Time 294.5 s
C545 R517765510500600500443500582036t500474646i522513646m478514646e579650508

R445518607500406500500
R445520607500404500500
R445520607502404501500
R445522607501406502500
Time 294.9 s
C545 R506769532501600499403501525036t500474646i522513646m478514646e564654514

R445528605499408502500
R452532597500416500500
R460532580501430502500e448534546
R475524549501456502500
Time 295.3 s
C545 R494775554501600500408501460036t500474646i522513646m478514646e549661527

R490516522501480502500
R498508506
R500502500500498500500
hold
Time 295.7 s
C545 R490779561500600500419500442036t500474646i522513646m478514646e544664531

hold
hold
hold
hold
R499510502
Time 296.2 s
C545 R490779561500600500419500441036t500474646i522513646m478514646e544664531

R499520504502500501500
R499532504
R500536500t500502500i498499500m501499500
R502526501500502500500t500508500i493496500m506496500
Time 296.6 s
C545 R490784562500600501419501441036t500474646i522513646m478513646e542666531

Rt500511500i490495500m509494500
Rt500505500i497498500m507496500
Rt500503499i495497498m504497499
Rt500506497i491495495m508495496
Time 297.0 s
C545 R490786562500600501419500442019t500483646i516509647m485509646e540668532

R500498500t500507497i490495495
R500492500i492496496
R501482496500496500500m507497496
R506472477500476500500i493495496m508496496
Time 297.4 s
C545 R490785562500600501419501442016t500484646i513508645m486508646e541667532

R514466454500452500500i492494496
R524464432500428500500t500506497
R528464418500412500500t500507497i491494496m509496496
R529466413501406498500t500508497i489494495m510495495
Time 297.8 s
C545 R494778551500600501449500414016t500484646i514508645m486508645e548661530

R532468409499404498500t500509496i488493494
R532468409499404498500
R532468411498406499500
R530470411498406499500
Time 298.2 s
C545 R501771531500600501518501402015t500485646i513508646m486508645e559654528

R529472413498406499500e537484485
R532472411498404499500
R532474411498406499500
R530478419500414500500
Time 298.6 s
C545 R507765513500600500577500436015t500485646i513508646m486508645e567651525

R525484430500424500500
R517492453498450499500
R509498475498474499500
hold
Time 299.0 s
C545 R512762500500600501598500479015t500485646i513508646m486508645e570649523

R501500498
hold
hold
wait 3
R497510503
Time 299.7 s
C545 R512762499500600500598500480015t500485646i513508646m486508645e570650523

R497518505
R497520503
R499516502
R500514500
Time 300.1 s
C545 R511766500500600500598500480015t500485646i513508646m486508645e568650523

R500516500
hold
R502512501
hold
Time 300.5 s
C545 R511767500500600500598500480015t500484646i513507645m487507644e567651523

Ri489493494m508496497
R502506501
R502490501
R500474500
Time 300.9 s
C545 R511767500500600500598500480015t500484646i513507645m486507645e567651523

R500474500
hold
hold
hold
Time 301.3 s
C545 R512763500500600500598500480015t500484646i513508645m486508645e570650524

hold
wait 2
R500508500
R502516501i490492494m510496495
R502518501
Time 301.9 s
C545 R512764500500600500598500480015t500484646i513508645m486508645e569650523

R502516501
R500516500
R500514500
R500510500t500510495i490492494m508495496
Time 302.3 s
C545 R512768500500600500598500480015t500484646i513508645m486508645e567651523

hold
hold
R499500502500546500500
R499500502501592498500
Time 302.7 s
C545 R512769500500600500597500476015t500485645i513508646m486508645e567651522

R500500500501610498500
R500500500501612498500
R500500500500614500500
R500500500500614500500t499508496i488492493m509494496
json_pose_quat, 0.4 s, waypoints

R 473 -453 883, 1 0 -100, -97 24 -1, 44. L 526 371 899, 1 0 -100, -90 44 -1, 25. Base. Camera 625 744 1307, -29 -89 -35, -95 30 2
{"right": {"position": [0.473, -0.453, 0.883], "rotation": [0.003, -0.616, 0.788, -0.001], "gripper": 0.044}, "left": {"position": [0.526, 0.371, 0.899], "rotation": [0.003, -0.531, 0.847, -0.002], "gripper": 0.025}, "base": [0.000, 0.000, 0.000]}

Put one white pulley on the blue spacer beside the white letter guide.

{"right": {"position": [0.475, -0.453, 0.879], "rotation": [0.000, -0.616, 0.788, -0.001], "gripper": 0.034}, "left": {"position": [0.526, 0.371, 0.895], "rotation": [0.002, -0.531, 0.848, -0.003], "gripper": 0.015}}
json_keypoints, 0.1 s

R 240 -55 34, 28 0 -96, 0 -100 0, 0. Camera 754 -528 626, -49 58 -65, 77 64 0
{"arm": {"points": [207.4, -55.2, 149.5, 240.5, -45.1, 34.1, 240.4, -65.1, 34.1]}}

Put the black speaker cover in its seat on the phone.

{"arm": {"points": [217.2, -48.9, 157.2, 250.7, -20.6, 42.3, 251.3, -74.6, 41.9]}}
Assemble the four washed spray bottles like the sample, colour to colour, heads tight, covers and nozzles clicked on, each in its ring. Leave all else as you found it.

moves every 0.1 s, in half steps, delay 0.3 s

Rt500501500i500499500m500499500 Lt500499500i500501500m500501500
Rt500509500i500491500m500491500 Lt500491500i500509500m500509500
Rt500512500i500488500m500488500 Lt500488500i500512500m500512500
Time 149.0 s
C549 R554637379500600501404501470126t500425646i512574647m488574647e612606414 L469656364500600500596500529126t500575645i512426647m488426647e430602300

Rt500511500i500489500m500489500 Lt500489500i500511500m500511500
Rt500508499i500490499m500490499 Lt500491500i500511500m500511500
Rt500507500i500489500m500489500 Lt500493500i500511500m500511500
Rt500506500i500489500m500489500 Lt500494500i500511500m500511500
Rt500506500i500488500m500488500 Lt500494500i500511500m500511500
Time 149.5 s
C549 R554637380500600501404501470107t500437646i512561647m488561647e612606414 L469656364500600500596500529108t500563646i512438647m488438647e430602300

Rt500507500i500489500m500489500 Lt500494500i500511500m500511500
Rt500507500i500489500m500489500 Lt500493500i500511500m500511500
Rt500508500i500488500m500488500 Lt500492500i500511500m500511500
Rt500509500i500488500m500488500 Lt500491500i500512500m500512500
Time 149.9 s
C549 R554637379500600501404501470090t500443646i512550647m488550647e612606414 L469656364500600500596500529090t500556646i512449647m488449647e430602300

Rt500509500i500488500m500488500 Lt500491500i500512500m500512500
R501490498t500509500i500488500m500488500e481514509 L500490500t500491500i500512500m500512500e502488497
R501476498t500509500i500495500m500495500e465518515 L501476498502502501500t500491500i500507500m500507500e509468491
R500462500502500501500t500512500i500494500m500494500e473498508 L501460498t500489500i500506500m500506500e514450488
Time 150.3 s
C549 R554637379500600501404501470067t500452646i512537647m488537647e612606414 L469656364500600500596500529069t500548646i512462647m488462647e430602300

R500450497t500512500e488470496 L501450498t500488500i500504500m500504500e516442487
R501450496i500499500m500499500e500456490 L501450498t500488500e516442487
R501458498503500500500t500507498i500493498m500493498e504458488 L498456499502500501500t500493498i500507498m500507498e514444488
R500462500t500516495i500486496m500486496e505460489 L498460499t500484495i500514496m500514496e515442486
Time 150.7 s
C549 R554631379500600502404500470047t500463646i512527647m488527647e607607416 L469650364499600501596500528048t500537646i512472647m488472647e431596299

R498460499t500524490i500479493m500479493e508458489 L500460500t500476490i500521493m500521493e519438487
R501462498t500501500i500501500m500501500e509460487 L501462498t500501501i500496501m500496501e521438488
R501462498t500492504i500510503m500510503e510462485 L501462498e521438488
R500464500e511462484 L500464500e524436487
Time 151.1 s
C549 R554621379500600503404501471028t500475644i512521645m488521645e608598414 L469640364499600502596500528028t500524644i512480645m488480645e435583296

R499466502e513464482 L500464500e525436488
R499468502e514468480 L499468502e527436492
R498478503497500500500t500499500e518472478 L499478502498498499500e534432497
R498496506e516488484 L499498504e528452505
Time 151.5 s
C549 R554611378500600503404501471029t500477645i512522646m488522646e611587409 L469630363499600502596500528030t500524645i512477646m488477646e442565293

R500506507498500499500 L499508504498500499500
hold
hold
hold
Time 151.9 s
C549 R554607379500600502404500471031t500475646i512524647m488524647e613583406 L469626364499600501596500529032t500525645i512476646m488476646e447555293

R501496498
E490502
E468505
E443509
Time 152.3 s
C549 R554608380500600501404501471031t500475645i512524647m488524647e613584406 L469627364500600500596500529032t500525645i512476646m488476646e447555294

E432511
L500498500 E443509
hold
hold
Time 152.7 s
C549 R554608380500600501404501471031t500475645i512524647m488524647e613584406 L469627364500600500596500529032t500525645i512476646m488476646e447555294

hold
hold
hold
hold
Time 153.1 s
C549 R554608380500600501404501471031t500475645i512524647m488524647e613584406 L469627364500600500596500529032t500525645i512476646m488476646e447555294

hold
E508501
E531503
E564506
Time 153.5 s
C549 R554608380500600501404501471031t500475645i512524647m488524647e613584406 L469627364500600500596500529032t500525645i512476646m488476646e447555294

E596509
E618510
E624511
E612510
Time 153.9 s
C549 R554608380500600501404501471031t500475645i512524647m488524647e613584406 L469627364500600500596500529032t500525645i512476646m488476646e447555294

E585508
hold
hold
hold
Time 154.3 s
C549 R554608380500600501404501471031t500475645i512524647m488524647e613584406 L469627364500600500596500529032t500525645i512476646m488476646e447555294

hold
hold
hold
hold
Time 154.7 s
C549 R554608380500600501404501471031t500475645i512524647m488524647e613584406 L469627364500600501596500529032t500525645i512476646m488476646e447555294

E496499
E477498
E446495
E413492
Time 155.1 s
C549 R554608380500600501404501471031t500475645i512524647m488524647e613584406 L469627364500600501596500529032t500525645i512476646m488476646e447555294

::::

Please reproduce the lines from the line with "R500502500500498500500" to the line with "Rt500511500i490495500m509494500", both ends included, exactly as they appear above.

R500502500500498500500
hold
Time 295.7 s
C545 R490779561500600500419500442036t500474646i522513646m478514646e544664531

hold
hold
hold
hold
R499510502
Time 296.2 s
C545 R490779561500600500419500441036t500474646i522513646m478514646e544664531

R499520504502500501500
R499532504
R500536500t500502500i498499500m501499500
R502526501500502500500t500508500i493496500m506496500
Time 296.6 s
C545 R490784562500600501419501441036t500474646i522513646m478513646e542666531

Rt500511500i490495500m509494500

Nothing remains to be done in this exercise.